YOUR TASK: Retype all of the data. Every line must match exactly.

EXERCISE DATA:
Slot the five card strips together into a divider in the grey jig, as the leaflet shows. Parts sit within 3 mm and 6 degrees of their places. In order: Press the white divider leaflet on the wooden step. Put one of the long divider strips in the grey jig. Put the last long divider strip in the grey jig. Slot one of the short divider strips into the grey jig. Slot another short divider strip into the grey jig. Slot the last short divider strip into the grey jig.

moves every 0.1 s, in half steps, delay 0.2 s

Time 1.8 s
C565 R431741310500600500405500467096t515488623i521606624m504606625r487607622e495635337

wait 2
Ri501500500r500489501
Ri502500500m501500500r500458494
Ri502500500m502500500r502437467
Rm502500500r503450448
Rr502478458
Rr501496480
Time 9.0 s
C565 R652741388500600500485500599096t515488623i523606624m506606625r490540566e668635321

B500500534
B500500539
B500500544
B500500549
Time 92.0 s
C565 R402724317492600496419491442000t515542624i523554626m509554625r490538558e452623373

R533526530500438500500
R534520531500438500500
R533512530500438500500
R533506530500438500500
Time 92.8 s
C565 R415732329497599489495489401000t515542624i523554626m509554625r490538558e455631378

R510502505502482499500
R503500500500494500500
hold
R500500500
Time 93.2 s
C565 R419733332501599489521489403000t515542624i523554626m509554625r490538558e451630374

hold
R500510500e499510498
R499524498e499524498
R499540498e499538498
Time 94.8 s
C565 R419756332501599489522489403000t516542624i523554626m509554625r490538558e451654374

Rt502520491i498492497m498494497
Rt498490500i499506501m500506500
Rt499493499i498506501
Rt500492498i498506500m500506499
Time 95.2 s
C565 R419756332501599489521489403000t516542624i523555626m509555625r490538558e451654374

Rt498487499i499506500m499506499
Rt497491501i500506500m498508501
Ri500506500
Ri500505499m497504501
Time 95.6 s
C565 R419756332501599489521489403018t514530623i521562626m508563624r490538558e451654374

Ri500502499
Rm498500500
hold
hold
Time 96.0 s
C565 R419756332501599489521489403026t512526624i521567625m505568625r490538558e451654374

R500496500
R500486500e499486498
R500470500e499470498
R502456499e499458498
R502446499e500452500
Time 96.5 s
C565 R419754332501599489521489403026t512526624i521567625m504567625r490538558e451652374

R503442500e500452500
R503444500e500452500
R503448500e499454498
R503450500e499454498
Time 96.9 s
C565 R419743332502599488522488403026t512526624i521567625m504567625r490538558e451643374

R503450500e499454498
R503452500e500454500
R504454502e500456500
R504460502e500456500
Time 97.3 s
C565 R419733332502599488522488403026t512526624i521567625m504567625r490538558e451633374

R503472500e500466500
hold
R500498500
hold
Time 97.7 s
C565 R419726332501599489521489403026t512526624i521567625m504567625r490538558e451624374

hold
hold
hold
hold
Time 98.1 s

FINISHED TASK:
Slot the five card strips together into a divider in the grey jig, as the leaflet shows. Parts sit within 3 mm and 6 degrees of their places. In order: Press the white divider leaflet on the wooden step. Put one of the long divider strips in the grey jig. Put the last long divider strip in the grey jig. Slot one of the short divider strips into the grey jig. Slot another short divider strip into the grey jig. Slot the last short divider strip into the grey jig.

moves every 0.1 s, in half steps, delay 0.2 s

Time 1.8 s
C565 R431741310500600500405500467096t515488623i521606624m504606625r487607622e495635337

wait 2
Ri501500500r500489501
Ri502500500m501500500r500458494
Ri502500500m502500500r502437467
Rm502500500r503450448
Rr502478458
Rr501496480
Time 9.0 s
C565 R652741388500600500485500599096t515488623i523606624m506606625r490540566e668635321

B500500534
B500500539
B500500544
B500500549
Time 92.0 s
C565 R402724317492600496419491442000t515542624i523554626m509554625r490538558e452623373

R533526530500438500500
R534520531500438500500
R533512530500438500500
R533506530500438500500
Time 92.8 s
C565 R415732329497599489495489401000t515542624i523554626m509554625r490538558e455631378

R510502505502482499500
R503500500500494500500
hold
R500500500
Time 93.2 s
C565 R419733332501599489521489403000t515542624i523554626m509554625r490538558e451630374

hold
R500510500e499510498
R499524498e499524498
R499540498e499538498
Time 94.8 s
C565 R419756332501599489522489403000t516542624i523554626m509554625r490538558e451654374

Rt502520491i498492497m498494497
Rt498490500i499506501m500506500
Rt499493499i498506501
Rt500492498i498506500m500506499
Time 95.2 s
C565 R419756332501599489521489403000t516542624i523555626m509555625r490538558e451654374

Rt498487499i499506500m499506499
Rt497491501i500506500m498508501
Ri500506500
Ri500505499m497504501
Time 95.6 s
C565 R419756332501599489521489403018t514530623i521562626m508563624r490538558e451654374

Ri500502499
Rm498500500
hold
hold
Time 96.0 s
C565 R419756332501599489521489403026t512526624i521567625m505568625r490538558e451654374

R500496500
R500486500e499486498
R500470500e499470498
R502456499e499458498
R502446499e500452500
Time 96.5 s
C565 R419754332501599489521489403026t512526624i521567625m504567625r490538558e451652374

R503442500e500452500
R503444500e500452500
R503448500e499454498
R503450500e499454498
Time 96.9 s
C565 R419743332502599488522488403026t512526624i521567625m504567625r490538558e451643374

R503450500e499454498
R503452500e500454500
R504454502e500456500
R504460502e500456500
Time 97.3 s
C565 R419733332502599488522488403026t512526624i521567625m504567625r490538558e451633374

R503472500e500466500
hold
R500498500
hold
Time 97.7 s
C565 R419726332501599489521489403026t512526624i521567625m504567625r490538558e451624374

hold
hold
hold
hold
Time 98.1 s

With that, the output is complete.